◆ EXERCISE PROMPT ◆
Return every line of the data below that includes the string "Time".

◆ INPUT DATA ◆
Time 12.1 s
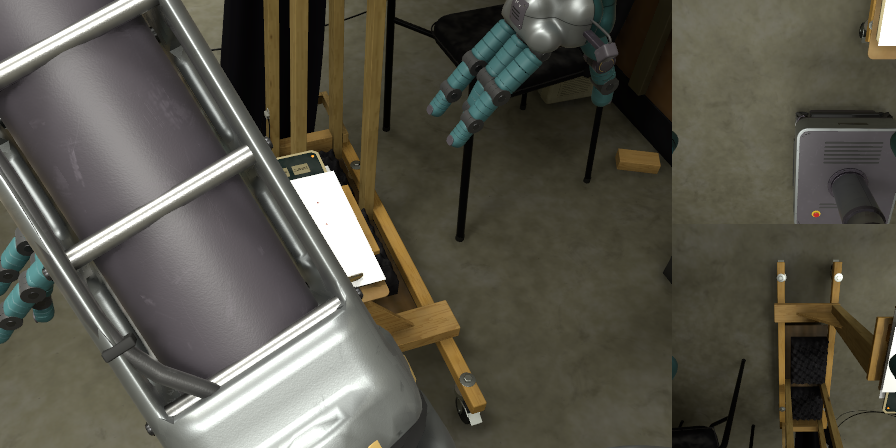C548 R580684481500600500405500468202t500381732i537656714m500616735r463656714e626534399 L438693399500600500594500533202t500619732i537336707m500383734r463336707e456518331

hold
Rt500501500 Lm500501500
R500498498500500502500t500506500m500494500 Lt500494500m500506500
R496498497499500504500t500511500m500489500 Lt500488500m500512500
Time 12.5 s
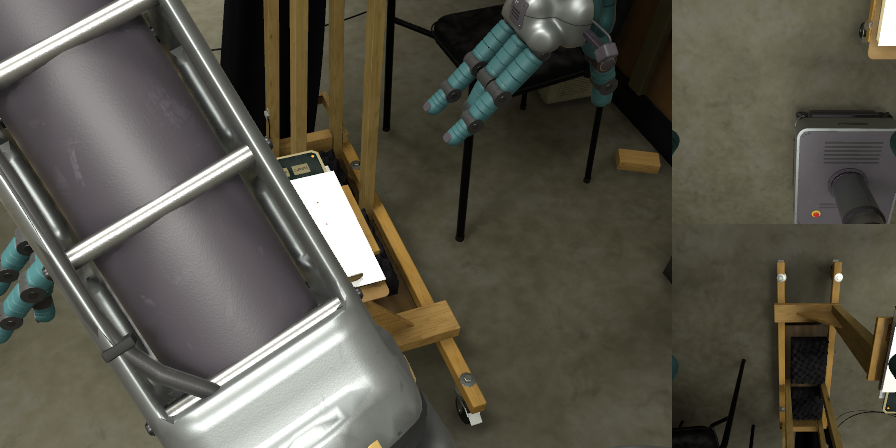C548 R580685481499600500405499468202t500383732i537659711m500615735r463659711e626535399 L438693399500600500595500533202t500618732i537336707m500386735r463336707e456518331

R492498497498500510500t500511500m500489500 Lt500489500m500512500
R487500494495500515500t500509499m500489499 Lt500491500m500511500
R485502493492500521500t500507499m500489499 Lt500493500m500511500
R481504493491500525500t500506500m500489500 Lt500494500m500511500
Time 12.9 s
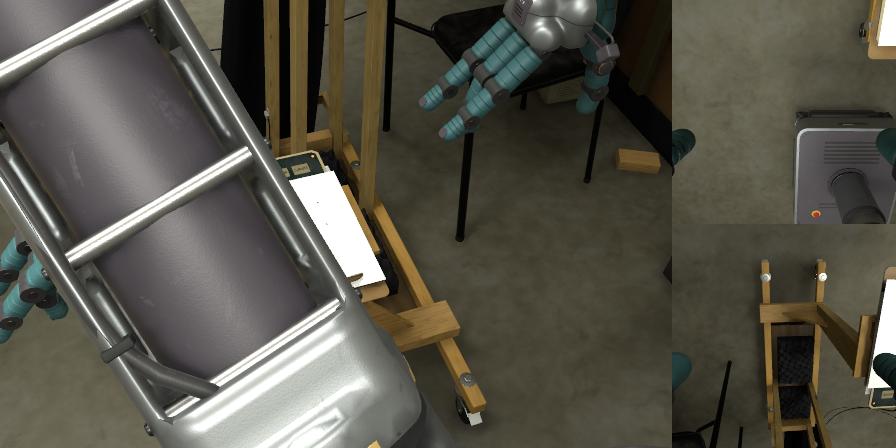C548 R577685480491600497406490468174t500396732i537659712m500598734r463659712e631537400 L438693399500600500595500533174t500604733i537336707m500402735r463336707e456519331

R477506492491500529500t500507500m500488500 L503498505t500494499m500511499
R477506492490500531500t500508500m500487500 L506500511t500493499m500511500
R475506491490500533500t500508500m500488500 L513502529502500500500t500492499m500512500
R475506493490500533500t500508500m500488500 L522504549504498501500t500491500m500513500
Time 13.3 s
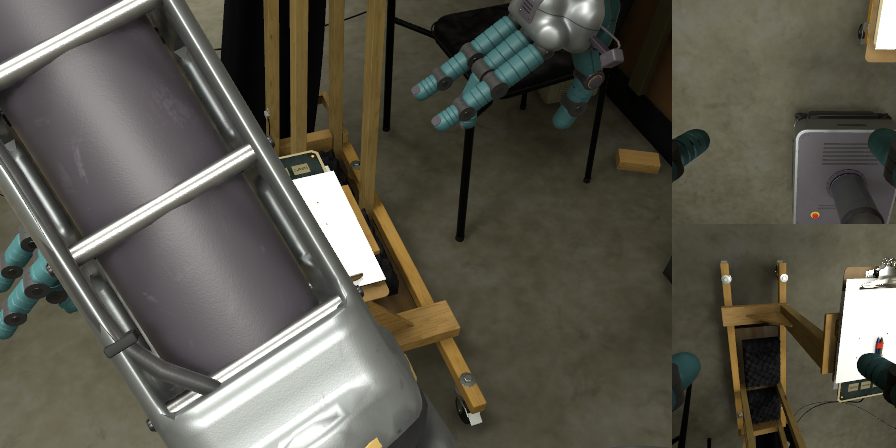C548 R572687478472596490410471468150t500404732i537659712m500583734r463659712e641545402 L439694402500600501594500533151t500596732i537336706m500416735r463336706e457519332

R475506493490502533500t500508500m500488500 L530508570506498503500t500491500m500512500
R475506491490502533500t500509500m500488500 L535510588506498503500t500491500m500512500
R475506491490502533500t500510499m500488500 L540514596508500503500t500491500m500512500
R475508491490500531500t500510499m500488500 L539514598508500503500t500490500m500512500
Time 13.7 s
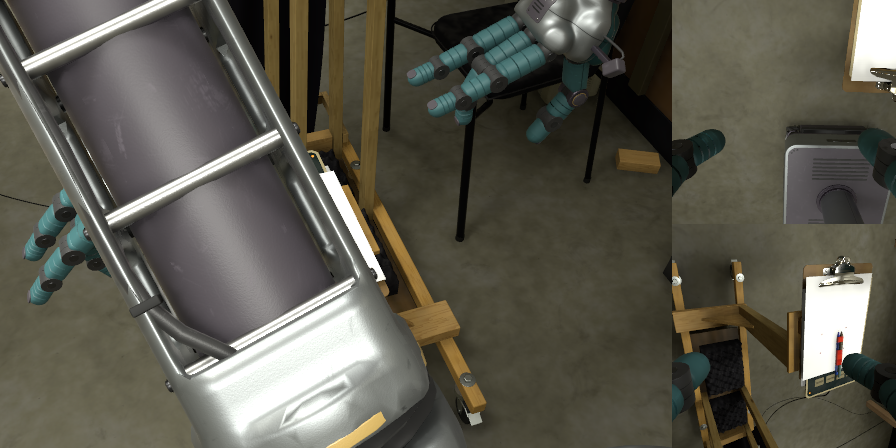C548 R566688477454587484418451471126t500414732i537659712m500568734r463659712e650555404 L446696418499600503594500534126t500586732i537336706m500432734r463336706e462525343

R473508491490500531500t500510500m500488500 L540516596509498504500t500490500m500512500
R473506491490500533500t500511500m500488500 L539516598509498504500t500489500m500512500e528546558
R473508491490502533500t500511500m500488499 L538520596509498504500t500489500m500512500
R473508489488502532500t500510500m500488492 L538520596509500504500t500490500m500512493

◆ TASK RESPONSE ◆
Time 12.1 s
Time 12.5 s
Time 12.9 s
Time 13.3 s
Time 13.7 s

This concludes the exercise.